The settlement buys time for the drug companies to try to fashion a more wide-ranging settlement with the 2,400 cities, counties, Native American tribes and others that have sued.

Polster
File photo of U.S. District Judge Dan A. Polster, in his courtroom at the Carl B. Stokes U.S. Courthouse, in Cleveland, Ohio, Jan. 29, 2018. Polster, who oversees countless lawsuits involving the nation's opioid crisis, is trying to reach a last-minute agreement to resolve the cases before the first trial starts. (Maddie McGarvey/Copyright 2019 The New York Times)

CLEVELAND--Two Ohio counties settled with four drug companies on the eve of a landmark federal trial over responsibility for the opioid epidemic, in a $260 million deal that emerged just an hour before opening arguments were set to begin Monday, Oct. 21.

The deal is with the "Big Three" distributors McKesson Corp., AmerisourceBergen and Cardinal Health and Teva Pharmaceuticals, the Israeli-based manufacturer of generic opioids. It does not include the fifth defendant, Walgreens, the retail drug store chain that was sued over its own distribution operation. It was not clear whether a trial would proceed with Walgreens as the only defendant. A sixth defendant, Henry Schein Medical, announced Monday morning that it had reached a deal worth $1.25 million with the two counties.

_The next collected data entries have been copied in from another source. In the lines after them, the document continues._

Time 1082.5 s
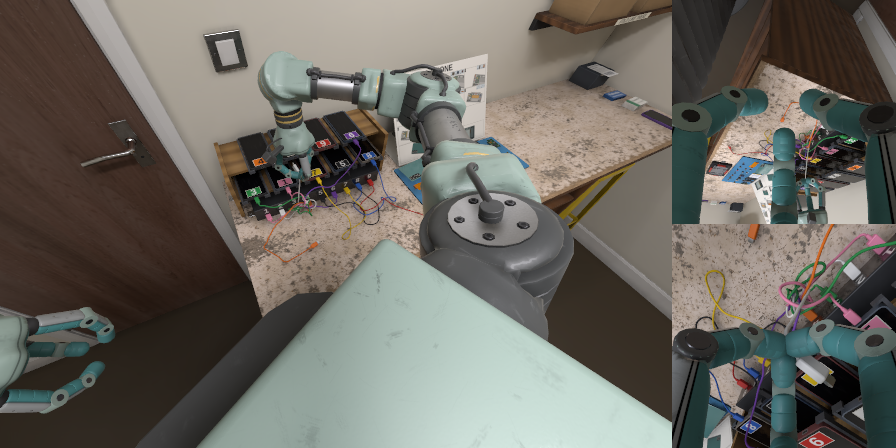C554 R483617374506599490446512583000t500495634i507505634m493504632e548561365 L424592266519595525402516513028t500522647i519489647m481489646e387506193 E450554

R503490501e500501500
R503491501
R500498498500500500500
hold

Details of the agreement were set to be announced later Monday morning. Late last night, the companies were still negotiating.

Going to trial could have cost the drug companies more than $8 billion if Cuyahoga and Summit counties were awarded all the money they were seeking. It also buys the companies time to try to fashion a more wide-ranging settlement with the 2,400 cities, counties, Native American tribes and others that have sued the drug industry. Their cases have been consolidated in a sprawling "multidistrict litigation" before a federal judge here.

The Ohio counties would receive $215 million in cash from the distributors and another $20 million from Teva, according to people aware of the settlement, who spoke on condition of anonymity because of the sensitivity of the negotiations. Teva also would supply another $25 million in anti-addiction medication.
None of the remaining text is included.